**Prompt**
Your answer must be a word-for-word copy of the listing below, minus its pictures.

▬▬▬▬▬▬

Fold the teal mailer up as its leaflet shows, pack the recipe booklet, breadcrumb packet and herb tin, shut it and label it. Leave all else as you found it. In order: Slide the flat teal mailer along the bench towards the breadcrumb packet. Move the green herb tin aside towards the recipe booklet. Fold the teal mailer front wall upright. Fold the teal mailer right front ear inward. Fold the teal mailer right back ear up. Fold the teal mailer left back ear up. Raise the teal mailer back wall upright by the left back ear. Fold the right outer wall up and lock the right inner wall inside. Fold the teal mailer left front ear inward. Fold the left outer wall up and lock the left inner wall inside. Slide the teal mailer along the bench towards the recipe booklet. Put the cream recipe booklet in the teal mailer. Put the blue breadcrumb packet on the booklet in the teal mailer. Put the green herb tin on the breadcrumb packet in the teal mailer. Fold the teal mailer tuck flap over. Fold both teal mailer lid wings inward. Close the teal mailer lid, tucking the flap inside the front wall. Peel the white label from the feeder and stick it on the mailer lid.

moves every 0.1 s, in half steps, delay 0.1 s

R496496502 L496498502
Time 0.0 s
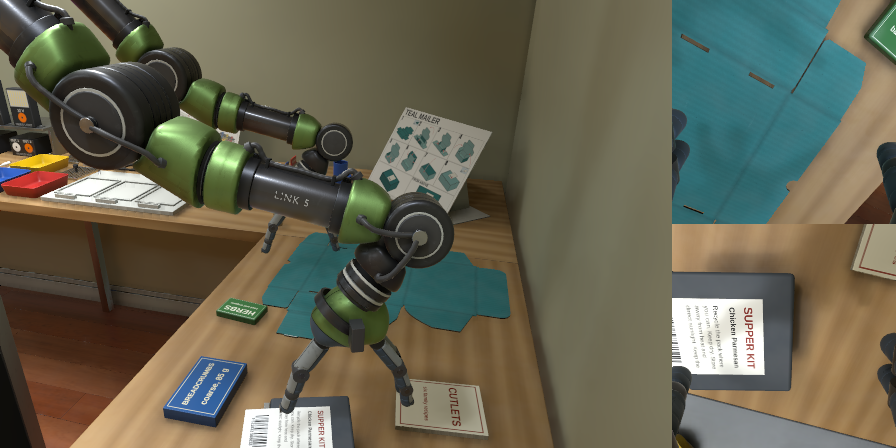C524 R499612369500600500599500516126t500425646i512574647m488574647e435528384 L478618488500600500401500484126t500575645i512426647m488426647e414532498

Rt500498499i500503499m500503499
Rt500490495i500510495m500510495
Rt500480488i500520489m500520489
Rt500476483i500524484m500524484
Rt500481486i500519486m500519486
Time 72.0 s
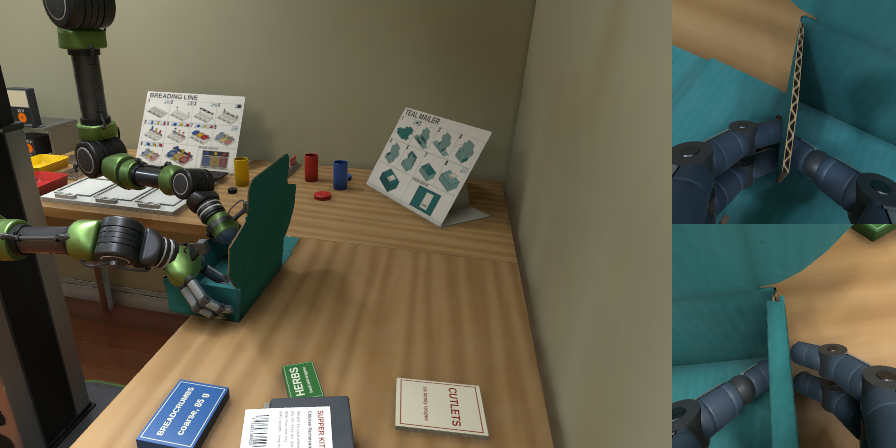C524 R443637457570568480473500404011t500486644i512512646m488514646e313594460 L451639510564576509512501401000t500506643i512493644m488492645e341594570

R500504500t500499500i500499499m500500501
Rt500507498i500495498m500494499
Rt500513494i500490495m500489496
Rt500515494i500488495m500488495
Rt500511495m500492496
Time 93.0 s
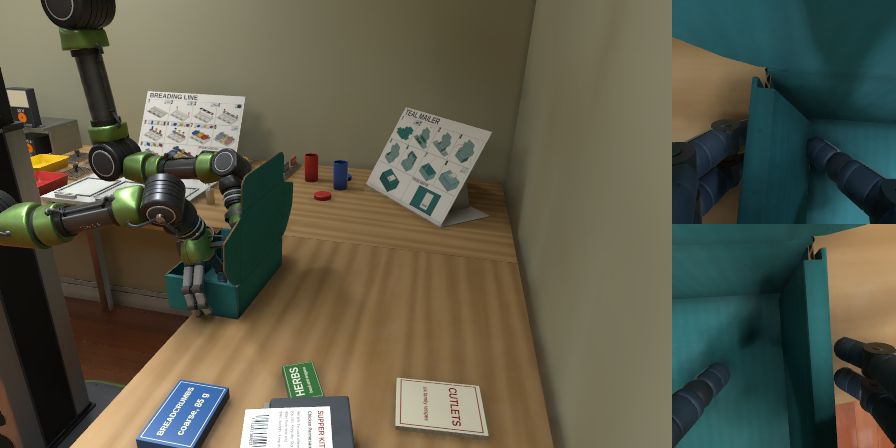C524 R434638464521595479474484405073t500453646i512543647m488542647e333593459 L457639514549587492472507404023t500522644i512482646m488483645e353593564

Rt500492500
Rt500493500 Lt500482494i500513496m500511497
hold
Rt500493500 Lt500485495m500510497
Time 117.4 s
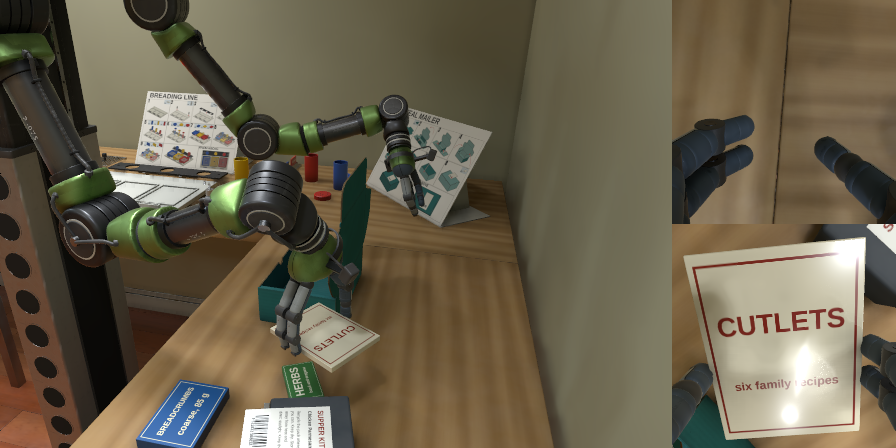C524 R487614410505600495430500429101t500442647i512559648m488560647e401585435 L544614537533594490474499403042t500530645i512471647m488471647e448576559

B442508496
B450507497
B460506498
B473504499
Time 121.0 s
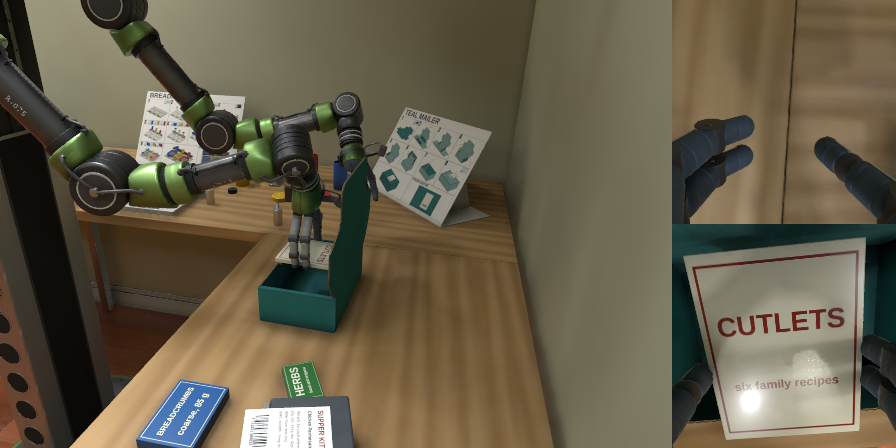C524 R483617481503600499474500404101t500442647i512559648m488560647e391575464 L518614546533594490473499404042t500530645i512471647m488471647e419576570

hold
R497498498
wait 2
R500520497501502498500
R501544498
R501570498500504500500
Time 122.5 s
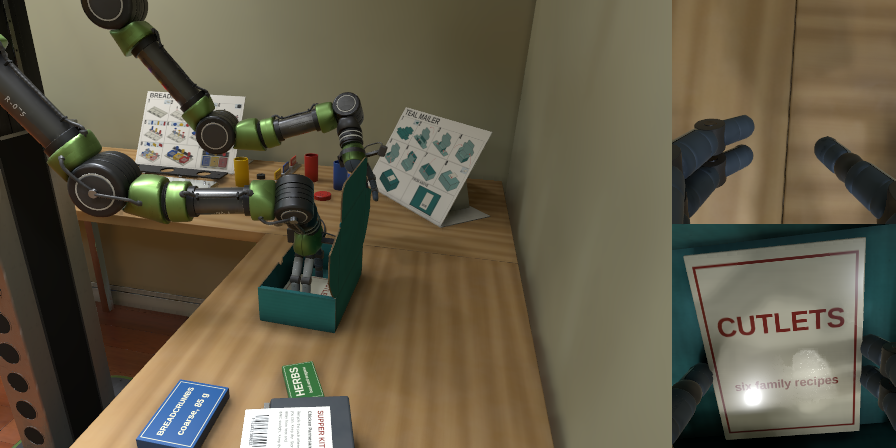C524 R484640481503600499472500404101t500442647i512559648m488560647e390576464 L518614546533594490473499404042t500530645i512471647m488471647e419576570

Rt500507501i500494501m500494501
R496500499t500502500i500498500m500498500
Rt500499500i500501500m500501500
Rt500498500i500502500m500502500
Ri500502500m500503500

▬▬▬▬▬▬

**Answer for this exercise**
Fold the teal mailer up as its leaflet shows, pack the recipe booklet, breadcrumb packet and herb tin, shut it and label it. Leave all else as you found it. In order: Slide the flat teal mailer along the bench towards the breadcrumb packet. Move the green herb tin aside towards the recipe booklet. Fold the teal mailer front wall upright. Fold the teal mailer right front ear inward. Fold the teal mailer right back ear up. Fold the teal mailer left back ear up. Raise the teal mailer back wall upright by the left back ear. Fold the right outer wall up and lock the right inner wall inside. Fold the teal mailer left front ear inward. Fold the left outer wall up and lock the left inner wall inside. Slide the teal mailer along the bench towards the recipe booklet. Put the cream recipe booklet in the teal mailer. Put the blue breadcrumb packet on the booklet in the teal mailer. Put the green herb tin on the breadcrumb packet in the teal mailer. Fold the teal mailer tuck flap over. Fold both teal mailer lid wings inward. Close the teal mailer lid, tucking the flap inside the front wall. Peel the white label from the feeder and stick it on the mailer lid.

moves every 0.1 s, in half steps, delay 0.1 s

R496496502 L496498502
Time 0.0 s
C524 R499612369500600500599500516126t500425646i512574647m488574647e435528384 L478618488500600500401500484126t500575645i512426647m488426647e414532498

Rt500498499i500503499m500503499
Rt500490495i500510495m500510495
Rt500480488i500520489m500520489
Rt500476483i500524484m500524484
Rt500481486i500519486m500519486
Time 72.0 s
C524 R443637457570568480473500404011t500486644i512512646m488514646e313594460 L451639510564576509512501401000t500506643i512493644m488492645e341594570

R500504500t500499500i500499499m500500501
Rt500507498i500495498m500494499
Rt500513494i500490495m500489496
Rt500515494i500488495m500488495
Rt500511495m500492496
Time 93.0 s
C524 R434638464521595479474484405073t500453646i512543647m488542647e333593459 L457639514549587492472507404023t500522644i512482646m488483645e353593564

Rt500492500
Rt500493500 Lt500482494i500513496m500511497
hold
Rt500493500 Lt500485495m500510497
Time 117.4 s
C524 R487614410505600495430500429101t500442647i512559648m488560647e401585435 L544614537533594490474499403042t500530645i512471647m488471647e448576559

B442508496
B450507497
B460506498
B473504499
Time 121.0 s
C524 R483617481503600499474500404101t500442647i512559648m488560647e391575464 L518614546533594490473499404042t500530645i512471647m488471647e419576570

hold
R497498498
wait 2
R500520497501502498500
R501544498
R501570498500504500500
Time 122.5 s
C524 R484640481503600499472500404101t500442647i512559648m488560647e390576464 L518614546533594490473499404042t500530645i512471647m488471647e419576570

Rt500507501i500494501m500494501
R496500499t500502500i500498500m500498500
Rt500499500i500501500m500501500
Rt500498500i500502500m500502500
Ri500502500m500503500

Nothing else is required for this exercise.